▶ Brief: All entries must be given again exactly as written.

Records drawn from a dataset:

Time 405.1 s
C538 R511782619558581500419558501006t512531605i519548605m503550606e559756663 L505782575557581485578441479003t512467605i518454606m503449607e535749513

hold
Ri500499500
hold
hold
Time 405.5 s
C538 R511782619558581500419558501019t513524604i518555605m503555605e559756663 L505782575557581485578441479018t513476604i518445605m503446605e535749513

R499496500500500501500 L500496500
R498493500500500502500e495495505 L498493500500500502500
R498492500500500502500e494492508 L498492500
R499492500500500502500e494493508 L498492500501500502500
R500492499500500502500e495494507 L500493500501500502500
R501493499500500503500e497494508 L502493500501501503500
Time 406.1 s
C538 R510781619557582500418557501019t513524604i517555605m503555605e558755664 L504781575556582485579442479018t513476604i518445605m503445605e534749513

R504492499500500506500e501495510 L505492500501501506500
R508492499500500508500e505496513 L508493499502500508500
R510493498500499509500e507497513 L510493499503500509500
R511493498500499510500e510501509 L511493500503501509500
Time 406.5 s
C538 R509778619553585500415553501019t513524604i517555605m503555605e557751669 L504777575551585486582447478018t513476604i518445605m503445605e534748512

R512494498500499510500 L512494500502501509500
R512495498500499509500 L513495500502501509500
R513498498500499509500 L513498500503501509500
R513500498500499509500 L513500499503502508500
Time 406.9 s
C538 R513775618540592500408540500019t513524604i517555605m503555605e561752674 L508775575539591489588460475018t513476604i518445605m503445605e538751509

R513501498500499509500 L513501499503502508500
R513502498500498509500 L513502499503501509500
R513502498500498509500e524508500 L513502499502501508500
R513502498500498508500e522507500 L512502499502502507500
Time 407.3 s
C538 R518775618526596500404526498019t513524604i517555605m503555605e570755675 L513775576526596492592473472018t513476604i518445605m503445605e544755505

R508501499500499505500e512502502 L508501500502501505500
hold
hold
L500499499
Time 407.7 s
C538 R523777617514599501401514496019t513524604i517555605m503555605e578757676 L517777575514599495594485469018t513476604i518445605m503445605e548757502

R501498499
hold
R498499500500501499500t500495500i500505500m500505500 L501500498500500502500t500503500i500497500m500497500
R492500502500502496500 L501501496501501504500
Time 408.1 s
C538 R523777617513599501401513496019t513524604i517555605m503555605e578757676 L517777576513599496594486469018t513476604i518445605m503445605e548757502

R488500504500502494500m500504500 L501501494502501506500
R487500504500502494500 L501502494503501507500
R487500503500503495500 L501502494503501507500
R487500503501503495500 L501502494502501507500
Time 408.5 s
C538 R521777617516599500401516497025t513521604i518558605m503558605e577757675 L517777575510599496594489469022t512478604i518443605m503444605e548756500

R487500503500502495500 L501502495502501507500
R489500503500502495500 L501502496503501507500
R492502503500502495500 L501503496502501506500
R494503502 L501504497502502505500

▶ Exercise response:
Time 405.1 s
C538 R511782619558581500419558501006t512531605i519548605m503550606e559756663 L505782575557581485578441479003t512467605i518454606m503449607e535749513

hold
Ri500499500
hold
hold
Time 405.5 s
C538 R511782619558581500419558501019t513524604i518555605m503555605e559756663 L505782575557581485578441479018t513476604i518445605m503446605e535749513

R499496500500500501500 L500496500
R498493500500500502500e495495505 L498493500500500502500
R498492500500500502500e494492508 L498492500
R499492500500500502500e494493508 L498492500501500502500
R500492499500500502500e495494507 L500493500501500502500
R501493499500500503500e497494508 L502493500501501503500
Time 406.1 s
C538 R510781619557582500418557501019t513524604i517555605m503555605e558755664 L504781575556582485579442479018t513476604i518445605m503445605e534749513

R504492499500500506500e501495510 L505492500501501506500
R508492499500500508500e505496513 L508493499502500508500
R510493498500499509500e507497513 L510493499503500509500
R511493498500499510500e510501509 L511493500503501509500
Time 406.5 s
C538 R509778619553585500415553501019t513524604i517555605m503555605e557751669 L504777575551585486582447478018t513476604i518445605m503445605e534748512

R512494498500499510500 L512494500502501509500
R512495498500499509500 L513495500502501509500
R513498498500499509500 L513498500503501509500
R513500498500499509500 L513500499503502508500
Time 406.9 s
C538 R513775618540592500408540500019t513524604i517555605m503555605e561752674 L508775575539591489588460475018t513476604i518445605m503445605e538751509

R513501498500499509500 L513501499503502508500
R513502498500498509500 L513502499503501509500
R513502498500498509500e524508500 L513502499502501508500
R513502498500498508500e522507500 L512502499502502507500
Time 407.3 s
C538 R518775618526596500404526498019t513524604i517555605m503555605e570755675 L513775576526596492592473472018t513476604i518445605m503445605e544755505

R508501499500499505500e512502502 L508501500502501505500
hold
hold
L500499499
Time 407.7 s
C538 R523777617514599501401514496019t513524604i517555605m503555605e578757676 L517777575514599495594485469018t513476604i518445605m503445605e548757502

R501498499
hold
R498499500500501499500t500495500i500505500m500505500 L501500498500500502500t500503500i500497500m500497500
R492500502500502496500 L501501496501501504500
Time 408.1 s
C538 R523777617513599501401513496019t513524604i517555605m503555605e578757676 L517777576513599496594486469018t513476604i518445605m503445605e548757502

R488500504500502494500m500504500 L501501494502501506500
R487500504500502494500 L501502494503501507500
R487500503500503495500 L501502494503501507500
R487500503501503495500 L501502494502501507500
Time 408.5 s
C538 R521777617516599500401516497025t513521604i518558605m503558605e577757675 L517777575510599496594489469022t512478604i518443605m503444605e548756500

R487500503500502495500 L501502495502501507500
R489500503500502495500 L501502496503501507500
R492502503500502495500 L501503496502501506500
R494503502 L501504497502502505500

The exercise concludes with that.